QUANDO O MORTO
É POBRE
E O CENÁRIO DA
MORTE É NOBRE |
É 19 de outubro de 2012 e a cidade está “travada”. Os congestionamentos se multiplicam pelas vias saturando todos os pontos alternativos. Diz-se que o trânsito está estressante. As buzinas protestam nervosa e inutilmente. Os semáforos abrem-se e fecham-se sem correspondência com o nível de caos instalado.
Algumas emissoras de rádio informam sobre as condições do trânsito e, também, os motivos para os grandes congestionamentos. São 11 horas da manhã e as filas de carros se avolumam na Avenida Antônio Carlos Magalhães. Parece ser este o maior engarrafamento da Cidade naquele instante. E o motivo coloca em destaque a violência no trânsito.

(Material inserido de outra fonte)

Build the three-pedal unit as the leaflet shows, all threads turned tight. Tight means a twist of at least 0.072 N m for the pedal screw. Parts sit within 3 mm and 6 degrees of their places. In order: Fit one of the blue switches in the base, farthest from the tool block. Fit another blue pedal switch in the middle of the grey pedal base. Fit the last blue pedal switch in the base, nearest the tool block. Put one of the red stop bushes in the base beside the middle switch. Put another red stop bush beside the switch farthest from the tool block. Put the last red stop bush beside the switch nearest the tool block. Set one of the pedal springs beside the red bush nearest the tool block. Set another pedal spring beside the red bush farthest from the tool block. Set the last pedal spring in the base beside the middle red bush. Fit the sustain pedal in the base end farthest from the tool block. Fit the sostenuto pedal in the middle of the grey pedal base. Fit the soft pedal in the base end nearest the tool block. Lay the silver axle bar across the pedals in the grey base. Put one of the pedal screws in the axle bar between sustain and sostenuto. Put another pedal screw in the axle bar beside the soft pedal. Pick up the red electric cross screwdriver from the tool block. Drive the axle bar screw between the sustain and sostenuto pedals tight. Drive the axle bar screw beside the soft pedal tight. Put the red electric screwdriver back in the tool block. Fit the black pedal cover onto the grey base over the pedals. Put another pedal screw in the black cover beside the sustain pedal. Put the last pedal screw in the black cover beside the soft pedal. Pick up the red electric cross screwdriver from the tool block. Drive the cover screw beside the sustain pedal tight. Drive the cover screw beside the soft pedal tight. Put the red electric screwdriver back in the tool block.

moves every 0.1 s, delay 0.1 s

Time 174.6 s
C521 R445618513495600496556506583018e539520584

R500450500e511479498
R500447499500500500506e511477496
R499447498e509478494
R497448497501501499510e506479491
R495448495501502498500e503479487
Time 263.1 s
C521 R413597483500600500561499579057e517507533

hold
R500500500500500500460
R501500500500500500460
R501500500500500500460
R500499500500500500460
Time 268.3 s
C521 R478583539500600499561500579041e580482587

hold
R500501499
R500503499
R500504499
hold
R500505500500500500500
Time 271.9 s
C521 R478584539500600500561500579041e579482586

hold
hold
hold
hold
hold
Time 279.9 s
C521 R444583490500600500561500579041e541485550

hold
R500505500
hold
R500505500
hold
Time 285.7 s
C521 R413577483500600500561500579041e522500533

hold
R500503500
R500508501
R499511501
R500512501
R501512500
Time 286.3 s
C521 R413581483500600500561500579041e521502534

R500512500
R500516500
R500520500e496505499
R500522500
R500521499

De acordo com informações dadas por policiais à imprensa, um motociclista se desentende com o condutor de um Fiat Palio vermelho porque a moto teria colidido contra o seu automóvel e quebrado o retrovisor. O condutor da moto, Sílvio Ricardo de Almeida Silva, é alvejado com tiros pelas costas e, em seguida, atropelado. Depois, o motorista do Palio vai embora. Esta ocorrência se deu por volta das 10 horas da manhã, repercutindo sobre todas as vias que cercam a área como a Paralela, a Avenida Tancredo Neves e Rótula do Abacaxi.
A morte de um comerciante que estava indo para o trabalho no Ogunjá deixa o trânsito lento em áreas consideradas nobres na cidade de Salvador e tem uma cobertura midiática quase instantânea ao afetar “elevados” espaços da capital. Na situação em tela, o cenário onde se deu o crime proporciona visibilidade imediata. Assim, é possível observar que o lugar onde se dá a morte é fator de maior ou menor publicidade.
No caso aqui analisado, a ocorrência tem repercussão assegurada porque a mídia, especialmente radiofônica, tem “monitorado” o trânsito, contribuindo para orientar os indivíduos que estão se deslocando pelas vias públicas. E é aí, neste lugar de observação do movimento veicular que um acontecimento fatal acontece e assume, imediatamente, lugar na agenda midiática. Nesta circunstância, o evento fatal tende a ser representado como um problema para o caótico trânsito da Cidade. E assim morre Sílvio Ricardo.
A natureza imediata da repercussão, não obstante a sua abrangência, tende a passar com a dissipação do engarrafamento. Todos aqueles atos repetidos pelos meios de comunicação enquanto o corpo tomava forma de questão policial e de trânsito deram ao morto uma duração noticiosa superior às mortes violentas verificados em espaços considerados marginais. Mas quando aquele corpo se desloca do solo nobre, “perde o link”, o vigor midiático tomado de empréstimo à valorosa zona em que a morte se deu é perdido e, assim, a normalidade é restabelecida, a via está livre, mais adiante tem uma curva, uma fechada, um sinal invadido e as buzinas insistem em avisar que é tarde e que não há tempo para se pensar na vida do outro.